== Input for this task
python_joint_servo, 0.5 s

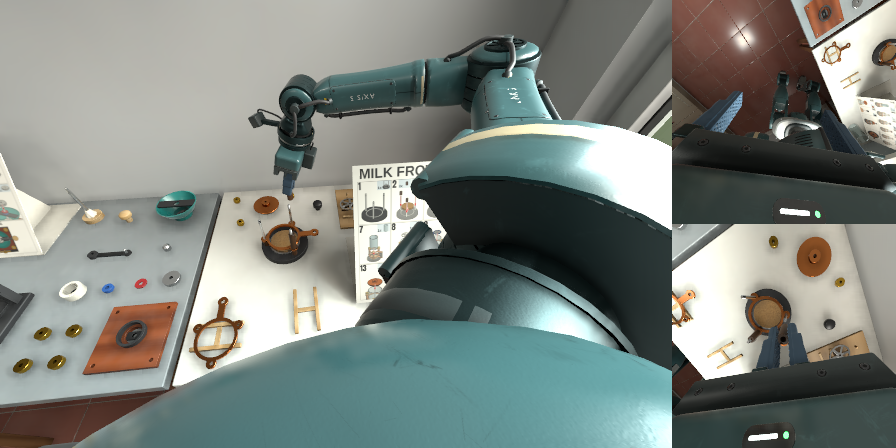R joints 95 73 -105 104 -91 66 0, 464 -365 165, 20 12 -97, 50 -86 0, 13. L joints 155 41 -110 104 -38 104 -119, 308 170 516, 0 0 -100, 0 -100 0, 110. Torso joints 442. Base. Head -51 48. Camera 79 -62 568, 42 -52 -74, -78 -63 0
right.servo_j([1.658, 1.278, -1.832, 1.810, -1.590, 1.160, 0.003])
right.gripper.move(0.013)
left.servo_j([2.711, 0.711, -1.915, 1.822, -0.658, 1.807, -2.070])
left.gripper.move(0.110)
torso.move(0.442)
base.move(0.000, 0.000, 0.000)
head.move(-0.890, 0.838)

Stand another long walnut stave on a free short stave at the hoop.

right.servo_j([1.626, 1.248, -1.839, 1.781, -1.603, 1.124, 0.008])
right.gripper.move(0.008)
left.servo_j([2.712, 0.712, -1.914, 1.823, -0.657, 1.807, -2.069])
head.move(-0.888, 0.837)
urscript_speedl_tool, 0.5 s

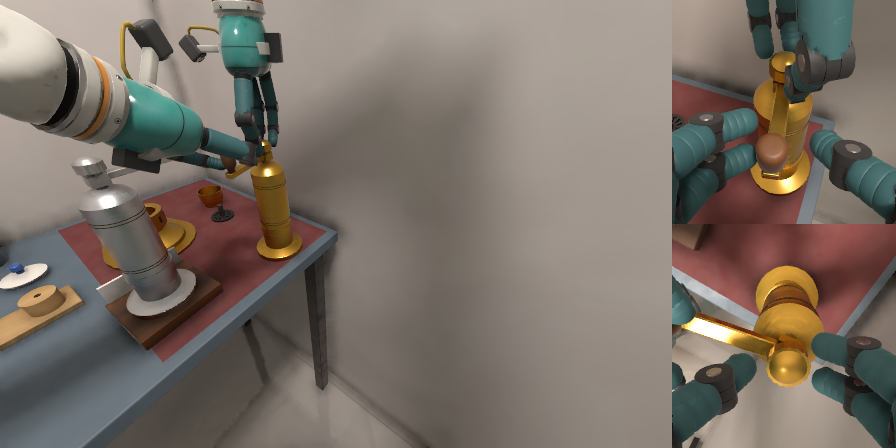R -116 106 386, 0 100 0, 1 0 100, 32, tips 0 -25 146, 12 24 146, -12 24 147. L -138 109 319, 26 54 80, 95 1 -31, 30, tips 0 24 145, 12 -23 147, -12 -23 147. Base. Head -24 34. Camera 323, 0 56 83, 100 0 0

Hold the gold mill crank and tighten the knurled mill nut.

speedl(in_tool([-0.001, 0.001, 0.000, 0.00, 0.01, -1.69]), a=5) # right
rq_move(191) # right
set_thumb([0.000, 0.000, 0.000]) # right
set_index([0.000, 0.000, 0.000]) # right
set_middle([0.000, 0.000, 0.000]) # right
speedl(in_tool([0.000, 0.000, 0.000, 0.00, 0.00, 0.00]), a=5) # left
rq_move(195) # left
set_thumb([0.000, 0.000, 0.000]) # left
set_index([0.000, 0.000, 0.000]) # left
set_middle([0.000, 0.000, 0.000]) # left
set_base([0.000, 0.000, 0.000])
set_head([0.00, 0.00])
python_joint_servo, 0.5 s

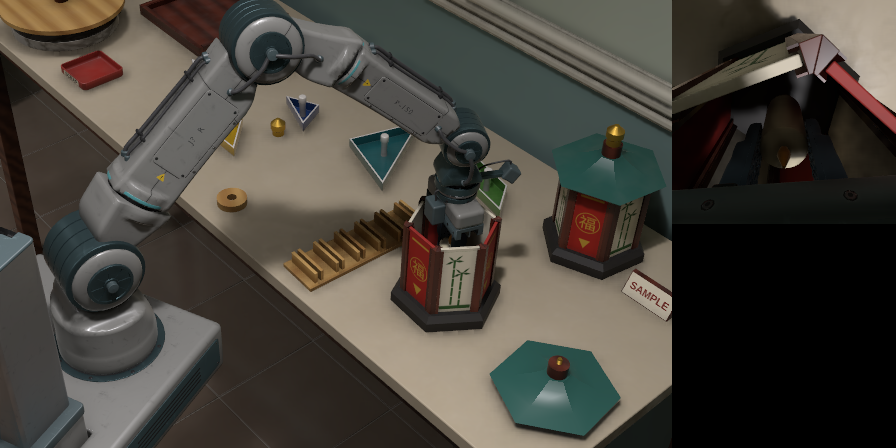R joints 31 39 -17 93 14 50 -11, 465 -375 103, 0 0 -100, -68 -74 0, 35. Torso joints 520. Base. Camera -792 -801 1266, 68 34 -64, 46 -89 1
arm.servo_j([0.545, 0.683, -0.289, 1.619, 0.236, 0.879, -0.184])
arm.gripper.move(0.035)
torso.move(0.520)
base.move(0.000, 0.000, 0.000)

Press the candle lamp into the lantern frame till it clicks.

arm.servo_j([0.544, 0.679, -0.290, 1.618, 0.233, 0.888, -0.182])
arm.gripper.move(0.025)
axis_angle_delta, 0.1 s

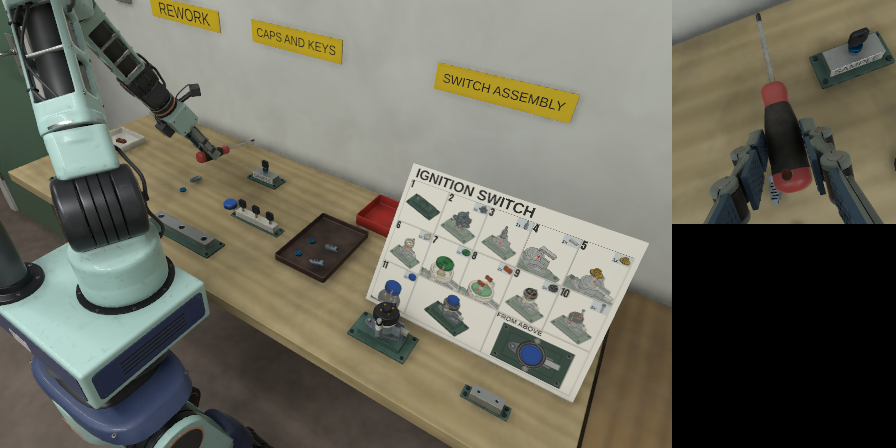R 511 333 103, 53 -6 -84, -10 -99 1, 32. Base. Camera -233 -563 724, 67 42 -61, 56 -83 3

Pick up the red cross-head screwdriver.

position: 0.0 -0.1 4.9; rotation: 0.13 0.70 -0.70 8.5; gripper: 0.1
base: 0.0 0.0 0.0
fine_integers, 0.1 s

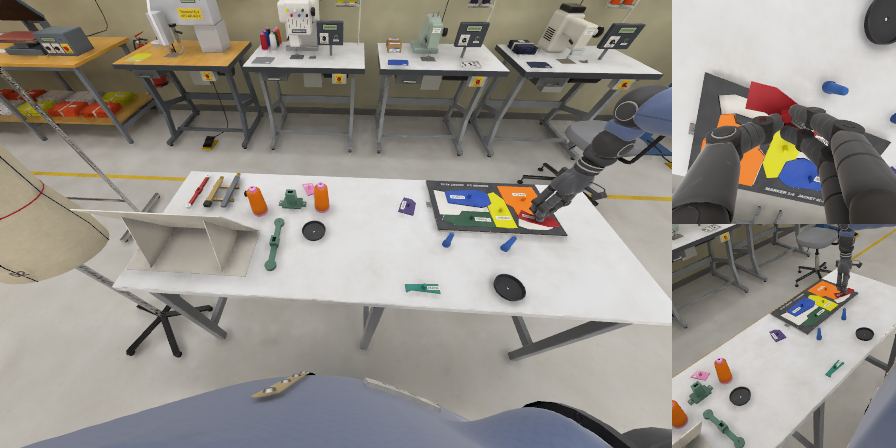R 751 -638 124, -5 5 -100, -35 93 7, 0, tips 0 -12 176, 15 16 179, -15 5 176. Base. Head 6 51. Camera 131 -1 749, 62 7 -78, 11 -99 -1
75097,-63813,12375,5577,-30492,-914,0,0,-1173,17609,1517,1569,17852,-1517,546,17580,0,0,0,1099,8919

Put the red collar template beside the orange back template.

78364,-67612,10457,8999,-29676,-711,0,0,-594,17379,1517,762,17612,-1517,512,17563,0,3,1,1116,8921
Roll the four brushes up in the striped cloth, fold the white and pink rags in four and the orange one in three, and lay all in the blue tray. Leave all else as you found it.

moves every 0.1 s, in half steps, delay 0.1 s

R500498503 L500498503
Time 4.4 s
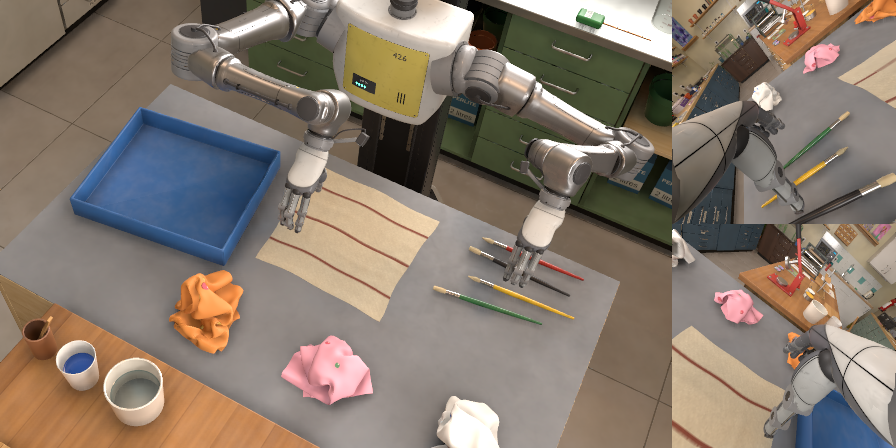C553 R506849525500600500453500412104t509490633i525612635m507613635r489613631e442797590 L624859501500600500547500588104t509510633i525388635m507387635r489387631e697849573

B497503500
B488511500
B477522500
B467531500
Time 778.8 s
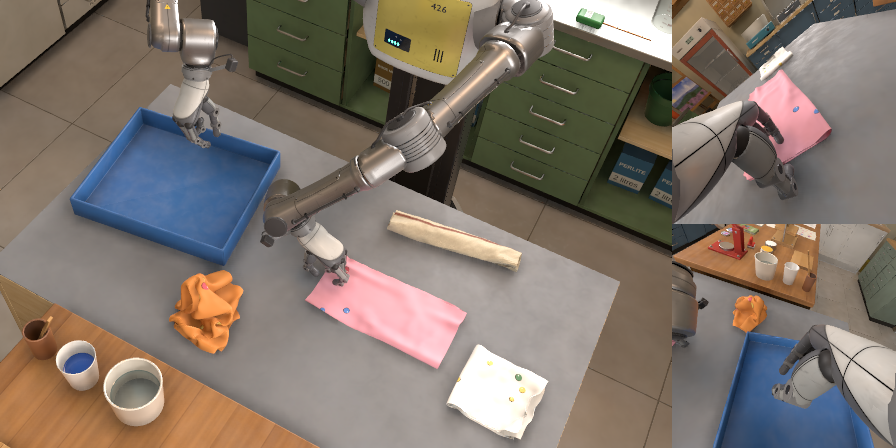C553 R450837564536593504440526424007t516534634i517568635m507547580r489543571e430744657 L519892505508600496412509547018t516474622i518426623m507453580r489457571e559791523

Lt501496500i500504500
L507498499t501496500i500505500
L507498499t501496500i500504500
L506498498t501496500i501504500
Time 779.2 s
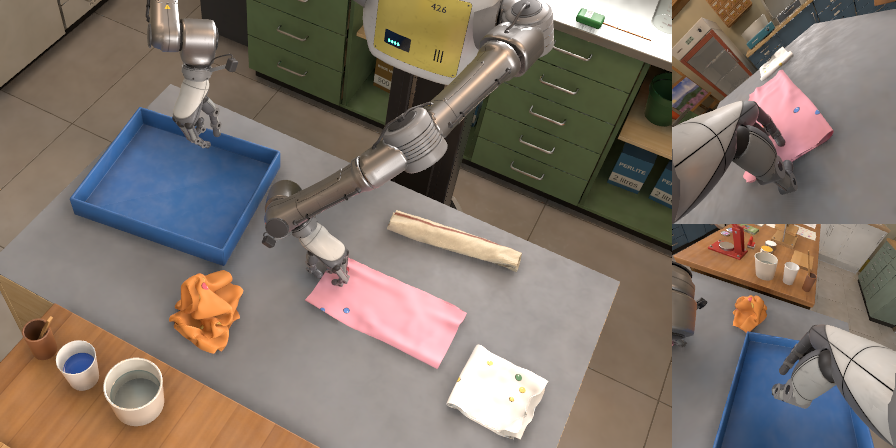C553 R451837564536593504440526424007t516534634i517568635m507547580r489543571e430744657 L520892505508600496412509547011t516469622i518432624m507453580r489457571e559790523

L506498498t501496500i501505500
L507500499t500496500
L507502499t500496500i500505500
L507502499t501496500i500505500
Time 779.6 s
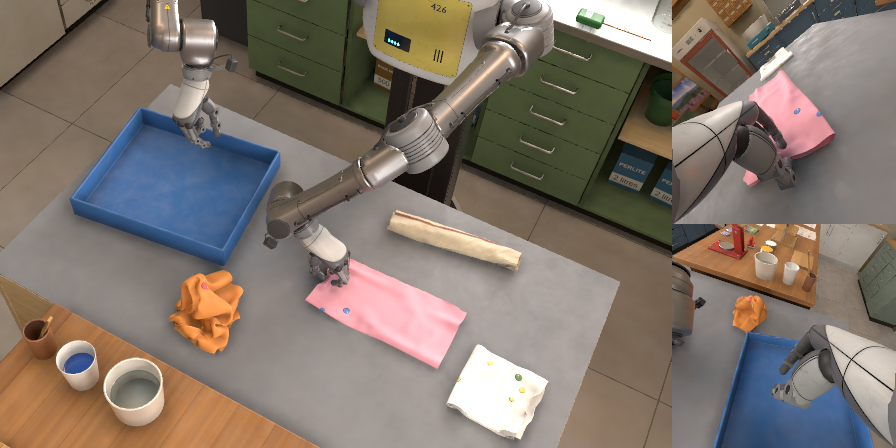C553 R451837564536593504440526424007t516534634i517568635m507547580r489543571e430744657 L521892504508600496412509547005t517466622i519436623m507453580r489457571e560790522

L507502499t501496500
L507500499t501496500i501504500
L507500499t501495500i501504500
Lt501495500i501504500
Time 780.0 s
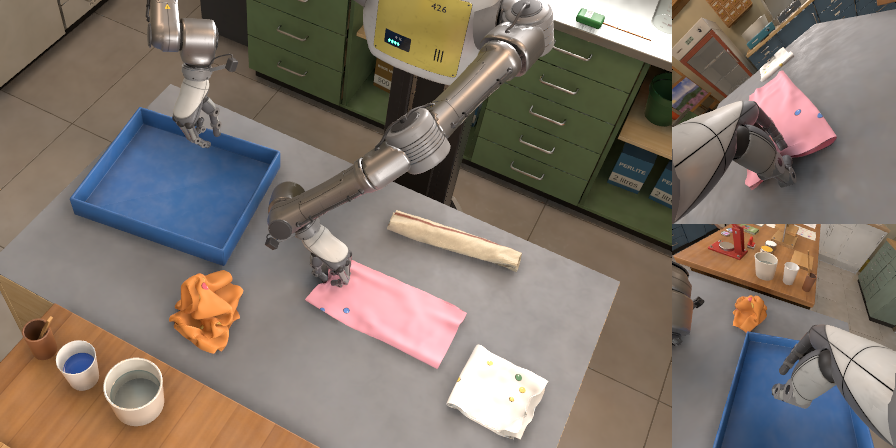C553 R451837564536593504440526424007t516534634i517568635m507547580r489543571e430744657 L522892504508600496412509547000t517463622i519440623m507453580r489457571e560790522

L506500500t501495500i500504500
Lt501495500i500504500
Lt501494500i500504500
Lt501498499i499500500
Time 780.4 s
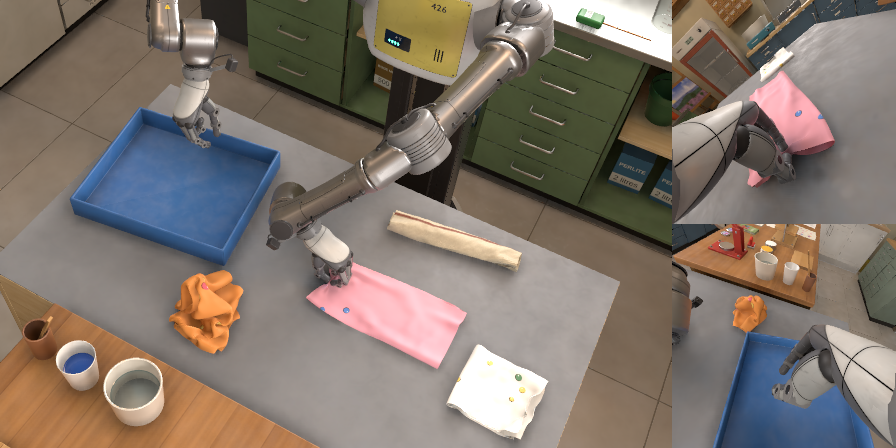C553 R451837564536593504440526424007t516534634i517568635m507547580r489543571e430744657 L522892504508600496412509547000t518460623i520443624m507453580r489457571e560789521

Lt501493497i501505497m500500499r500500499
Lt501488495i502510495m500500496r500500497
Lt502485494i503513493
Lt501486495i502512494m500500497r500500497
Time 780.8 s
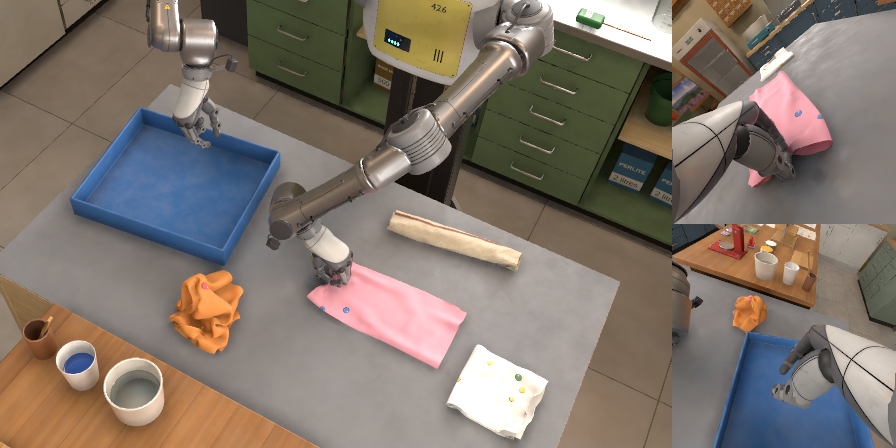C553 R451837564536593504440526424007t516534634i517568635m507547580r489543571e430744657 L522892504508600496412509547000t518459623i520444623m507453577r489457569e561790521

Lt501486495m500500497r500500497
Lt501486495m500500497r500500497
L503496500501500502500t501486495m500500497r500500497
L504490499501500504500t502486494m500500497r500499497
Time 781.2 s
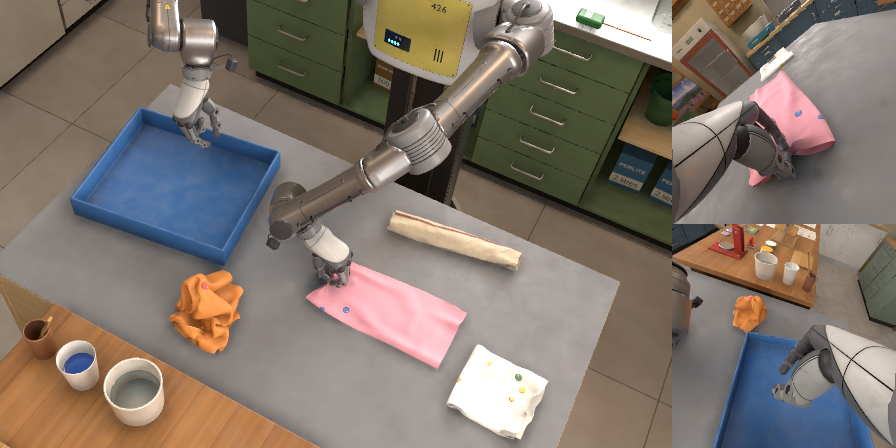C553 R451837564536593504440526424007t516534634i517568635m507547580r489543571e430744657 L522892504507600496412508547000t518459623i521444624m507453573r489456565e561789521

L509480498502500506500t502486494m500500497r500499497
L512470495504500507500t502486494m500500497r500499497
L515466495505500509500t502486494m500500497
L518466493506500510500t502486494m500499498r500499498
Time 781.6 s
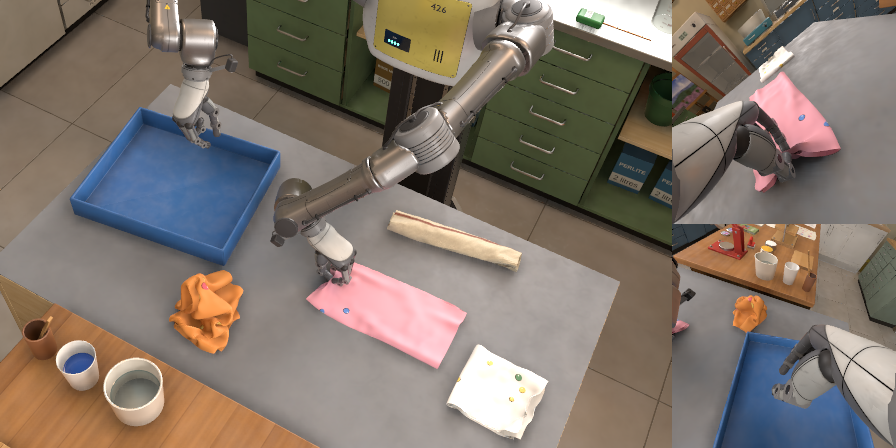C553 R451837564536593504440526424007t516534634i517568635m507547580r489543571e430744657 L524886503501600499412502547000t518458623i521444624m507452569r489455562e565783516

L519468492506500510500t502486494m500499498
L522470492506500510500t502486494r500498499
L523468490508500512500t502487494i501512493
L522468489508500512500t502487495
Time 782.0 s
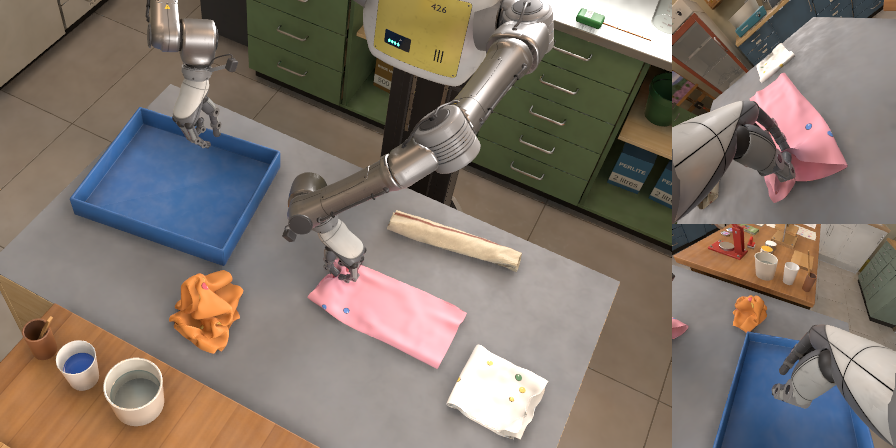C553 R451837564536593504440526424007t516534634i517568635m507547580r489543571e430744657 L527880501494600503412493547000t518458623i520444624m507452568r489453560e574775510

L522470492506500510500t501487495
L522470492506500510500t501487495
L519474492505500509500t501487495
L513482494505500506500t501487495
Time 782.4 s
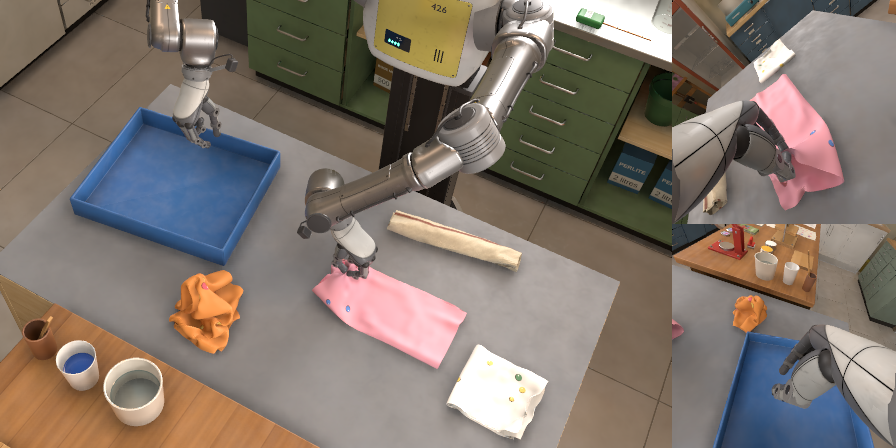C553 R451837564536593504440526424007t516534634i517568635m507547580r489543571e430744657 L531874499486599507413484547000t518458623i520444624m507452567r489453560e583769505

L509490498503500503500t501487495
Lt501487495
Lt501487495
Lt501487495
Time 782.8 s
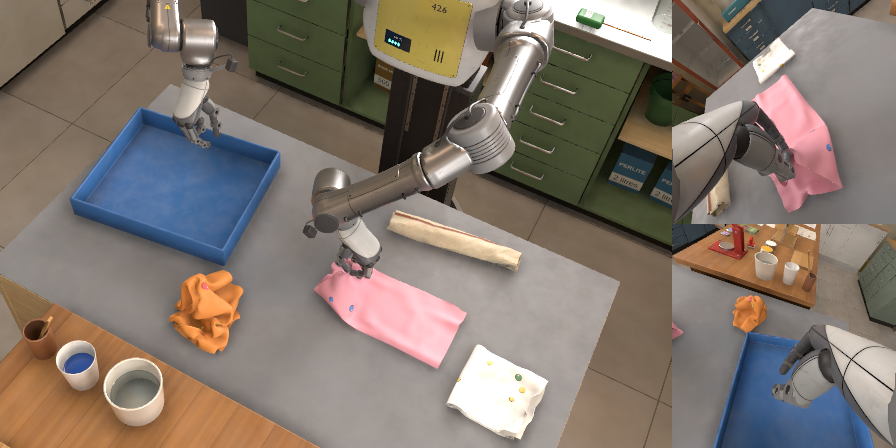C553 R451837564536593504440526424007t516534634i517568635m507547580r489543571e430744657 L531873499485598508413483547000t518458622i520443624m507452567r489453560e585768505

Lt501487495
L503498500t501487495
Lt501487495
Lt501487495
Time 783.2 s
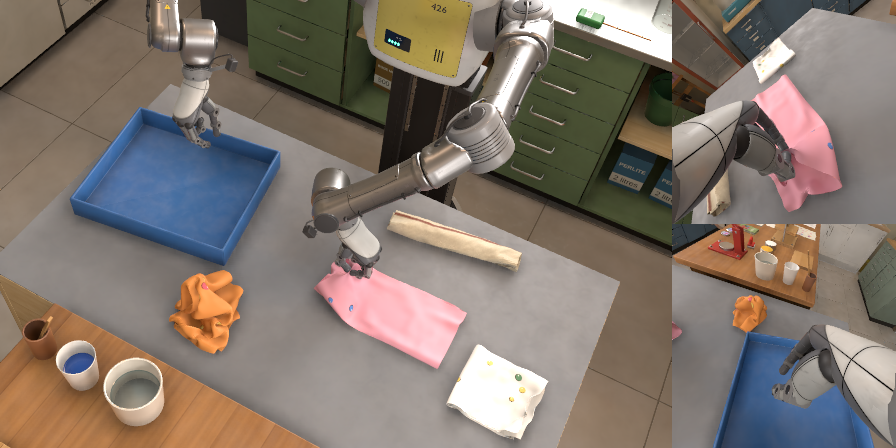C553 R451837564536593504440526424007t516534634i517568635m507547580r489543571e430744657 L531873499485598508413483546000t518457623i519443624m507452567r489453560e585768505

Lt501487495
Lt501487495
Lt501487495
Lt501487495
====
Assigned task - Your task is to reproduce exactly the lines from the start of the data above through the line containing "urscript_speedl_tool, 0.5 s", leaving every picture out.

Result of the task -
python_joint_servo, 0.5 s

R joints 95 73 -105 104 -91 66 0, 464 -365 165, 20 12 -97, 50 -86 0, 13. L joints 155 41 -110 104 -38 104 -119, 308 170 516, 0 0 -100, 0 -100 0, 110. Torso joints 442. Base. Head -51 48. Camera 79 -62 568, 42 -52 -74, -78 -63 0
right.servo_j([1.658, 1.278, -1.832, 1.810, -1.590, 1.160, 0.003])
right.gripper.move(0.013)
left.servo_j([2.711, 0.711, -1.915, 1.822, -0.658, 1.807, -2.070])
left.gripper.move(0.110)
torso.move(0.442)
base.move(0.000, 0.000, 0.000)
head.move(-0.890, 0.838)

Stand another long walnut stave on a free short stave at the hoop.

right.servo_j([1.626, 1.248, -1.839, 1.781, -1.603, 1.124, 0.008])
right.gripper.move(0.008)
left.servo_j([2.712, 0.712, -1.914, 1.823, -0.657, 1.807, -2.069])
head.move(-0.888, 0.837)
urscript_speedl_tool, 0.5 s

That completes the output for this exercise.